Country music holds a sacred place in my heart. Being raised on it, identifying with it, rebelling against it (when I was going to be a rock & roll star) and rediscovering it, country music has been the rampart of my musical legacy. Listening to a group of players around a campfire and listening to my dad play the harmonica along with those guys brings back some of the most memorable moments of my youth. I knew I wanted to be able to do that as well. Unfortunately, my path has strayed hither and yon from those halcyon events. I will venture away from those old tunes for some time, but then I will hear one in the grocery store or as I change channels on the radio in the car or see one of the umpteen infomercials with the iconic TIME/LIFE stamp on it as they have assembled the best compilation of songs you have ever heard. If you don’t think so, they’ll give you your money back! But these tunes are now classics and have been replaced with the drivel of boyband-like groups, kids barely shaving (yeah, boys AND girls) and the annoying repition of the same melody and subject matter from song to song.
If I hear one more song on country radio about some girl shakin’ her stuff in the bed of his truck while he plays his guitar and drinks beer, I’m going on a roadtrip to wrap that guitar around his neck. Let’s hear another pandered tune about how empowered some girl is because she got cheated on. “YEAH! GIRL POWER! I’m gonna write ANOTHER song about how my boyfriend is a piece of trash…I’ll fix him! I’ll stack him up with all the others that have treated me so badly.” Hey Honey…know what the common denominator is in all of your damaged relationships? YOU! Speaking of pandering, how many songs are gonna be written for a specific fundraiser? Are they helping bullied kids, homeless people, the disenfranchised? Sure and that’s great, but it feels like pandering to the audience so they will receive adoration. The true feeling of altruism is suspect and downright icky! The latest is Hunter Hayes, who may be a multi-instrumentalist but cannot write or sing…so the pandering is there to help us overlook his shortcomings as performer. Not to mention he looks like a pug trying to pass a peach pit when he sings. He struggles so hard to project his voice that he appears to be going into convulsions. You have Lonestar, that died an unmerciful death when their lead sing left. Country music? They were singing about crayons and sippy cups, for Pete’s sake! Waylon is rolling over in his grave! Then we have the ultimate insult, Rascal Flatts. The boy band headed up by a nasal-driven narcissist that had the audacity to change his last name to LeVox or Latin for The Voice. One more over produced boy band act that has no more business in country music than N-Sync.

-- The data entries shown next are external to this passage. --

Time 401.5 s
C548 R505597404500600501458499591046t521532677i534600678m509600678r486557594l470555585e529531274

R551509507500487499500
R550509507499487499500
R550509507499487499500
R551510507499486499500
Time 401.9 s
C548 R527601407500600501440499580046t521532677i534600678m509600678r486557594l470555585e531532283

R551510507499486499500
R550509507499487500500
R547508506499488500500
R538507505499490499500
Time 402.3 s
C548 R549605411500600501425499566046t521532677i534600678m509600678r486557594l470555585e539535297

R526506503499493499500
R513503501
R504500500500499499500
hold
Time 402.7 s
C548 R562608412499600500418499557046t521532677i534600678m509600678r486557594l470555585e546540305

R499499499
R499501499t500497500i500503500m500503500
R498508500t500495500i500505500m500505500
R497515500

Next up, we have the hard charging rebels, the tattoed bad boys that drag the bill of their ball caps so low you can’t see their eyes or they have sunglasses on…all the time. All of their music sounds the same from one to the next, driven by a tuned down distorted guitar, because they are edgy and outlaw. They are so interchangeable that I can’t even list you their names. I was hopeful for Blake Shelton but he hasn’t put out anything original since he formed his behind to the end seat on The Voice. Thank God for his wife, Miranda Lambert. She knows how to write and stay country. What scares me is these “outlaws” can’t even put out any good Southern Rock. The radio airplay is ridiculously void of talent. They just have the A & R people pick their music or have them “write” with someone to develop another clone song and they move about Music Row, as such as it has become and the creativity is gone. It appears the integrity of Music Row has evaporated and the quality of the product is secondary to filling the pockets of record executives.
With the advent of this new found direction by Nashville, we see they are beginning to leak country rap artists into the mix. This is a deliberate step of advancing “artists” that only rap and do not sing, in an effort to woo younger listeners to country radio. CRap, as I call it, is not new but it was a very minute feature to country music. Spoken word tunes and interludes and songs were always integrated into the music. One of country’s biggest hits, “The Devil Went Down To Georgia” by The Charlie Daniels Band is essentially a rap tune, but it was one tune out of all the tunes CDB released. Starting a few years ago with cowboy troy of the Music Mafia crew, more recently Colt Ford who has been “tutoring” Jason Aldean and currently Big Smo with his own reality t.v. series, the idiocy of CRap is permeating an institution of tradition.
Country music has always had its share of characters, suspect lyrics and subject matter, but it still stood for basic morals and ethics. This is the music of the hillbilly, the redneck, the cowboy and the barfly; but it still stood for doing the right thing and trying to uphold the heart of music. Today’s role models across the entertainment board are examples of bad behavior, low moral standards and the acceptance of less than best effort; however, traditional country music has been represented by singers like Merle Haggard, “The Working Man;” Hank Williams wrote “I Saw the Light” and George Jones loved her ‘til he died when “He Stopped Loving Her Today.” Music of the everyday, with the struggles and triumphs of the people that make this country operate. I miss the days of grand aspiration, when our youth looked forward to growing up and working toward impactful goals, beyond making it to the next level in Grand Theft Auto and expecting to be given a $50,000 a year job directly out of school. Nashville, please bring back the missing genre of Adult Contemporary Music, I don’t need to share it with the kids.